The bacterium Streptococcus pneumoniae, commonly known as pneumococcus, is a frequent human pathogen that causes illnesses, including pneumonia, meningitis, and middle ear infections. Classification relies heavily on its reaction when grown on a specialized medium containing blood. This reaction, known as hemolysis, provides an initial, observable characteristic that helps microbiologists categorize the species. S. pneumoniae is definitively alpha hemolytic, but this observation is only the first step in positive identification.
Defining Hemolysis The Basis for Classification
Hemolysis is a method used in microbiology to classify bacteria, particularly those in the genus Streptococcus. The process involves culturing the bacteria on a blood agar plate, a nutrient medium enriched with five percent sheep or horse blood. Bacterial enzymes called hemolysins interact with the red blood cells, and the resulting reaction is categorized into three distinct types.
Alpha hemolysis is the partial breakdown of red blood cells, resulting in a greenish discoloration of the agar surrounding the colonies. This color change is an incomplete or “green” hemolysis, not a true clearing of the blood. Beta hemolysis represents the complete destruction of red blood cells, creating a clear, transparent zone around the colonies.
Gamma hemolysis describes the absence of any hemolytic activity, where the bacteria grow with no visible change or discoloration to the surrounding medium. These reactions serve as a rapid, observable tool to place unknown bacteria into broad groups. However, the alpha-hemolytic category contains multiple species, making further testing necessary for precise identification.
The Alpha Hemolysis of Streptococcus pneumoniae
Streptococcus pneumoniae is classified as an alpha-hemolytic organism because it produces a greenish halo around its colonies on blood agar plates. This color results from the bacteria’s metabolic activity, which causes a chemical change to the hemoglobin inside the red blood cells. The organism produces hydrogen peroxide as a byproduct of its metabolism in the presence of oxygen.
Hydrogen peroxide acts as an oxidizing agent, converting the red oxyhemoglobin into a greenish-brown compound called methemoglobin. This oxidation is the mechanism behind the incomplete hemolysis seen with S. pneumoniae, rather than the complete structural breakdown of the red blood cell. The visual result is a zone of greening, indicating the partial effect on the blood components.
When grown for an extended period, S. pneumoniae colonies often display a specific physical trait known as the “draughtsman” or “carrom coin” morphology. Initially, the colonies appear small and dome-shaped, but as the culture ages, they begin to flatten in the center. This central collapse is due to the activation of the bacterium’s own autolytic enzymes, which break down the bacterial cells themselves.
Key Tests for Positive Identification
Alpha hemolysis is insufficient for definitive identification because other common, often non-pathogenic bacteria like the Viridans group streptococci, also exhibit this reaction. Clinical microbiology laboratories rely on two additional biochemical tests to differentiate pathogenic S. pneumoniae from these other alpha-hemolytic organisms. The first is the Optochin sensitivity test, which utilizes the chemical ethylhydrocupreine hydrochloride.

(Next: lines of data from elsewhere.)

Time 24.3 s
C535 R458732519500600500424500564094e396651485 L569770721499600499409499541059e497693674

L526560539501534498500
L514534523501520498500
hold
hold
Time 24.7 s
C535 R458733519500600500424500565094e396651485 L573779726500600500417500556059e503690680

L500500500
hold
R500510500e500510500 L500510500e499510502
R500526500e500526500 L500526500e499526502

S. pneumoniae is susceptible to Optochin, which causes the bacterial cell to lyse due to changes in surface tension. The test involves placing an Optochin-impregnated disk onto the inoculated blood agar plate. If the organism is S. pneumoniae, a clear zone of inhibition—a space where the bacteria cannot grow—will appear around the disk after incubation.
A zone of 14 millimeters or greater around a 6-millimeter disk is considered a positive result, confirming sensitivity. The second confirmatory test is the bile solubility test, which takes advantage of the organism’s autolytic enzyme system.

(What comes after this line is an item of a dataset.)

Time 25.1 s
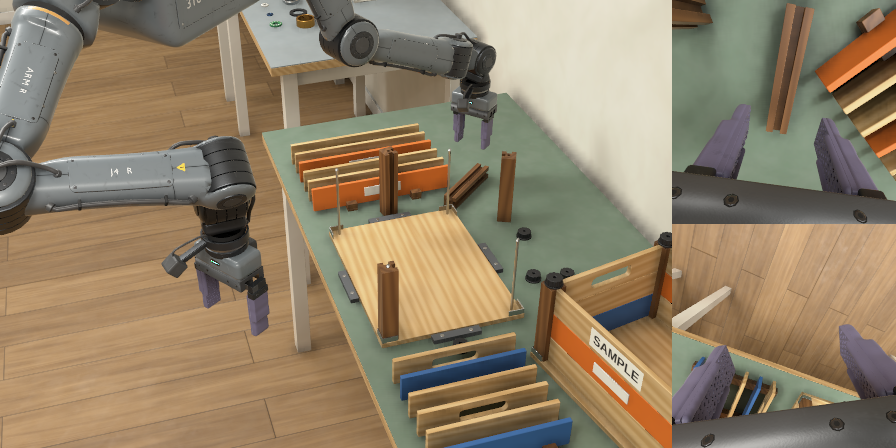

When exposed to bile salts, such as sodium deoxycholate, the autolytic enzymes of S. pneumoniae are rapidly activated, leading to the dissolution of the bacterial cells. A positive result is observed when a suspension of the bacteria becomes visibly clear after the addition of the bile salt solution. Other alpha-hemolytic streptococci lack this accelerated autolytic response and remain insoluble.
Together, a positive alpha-hemolysis reaction combined with susceptibility to Optochin and solubility in bile provides the necessary evidence to confirm the presence of Streptococcus pneumoniae.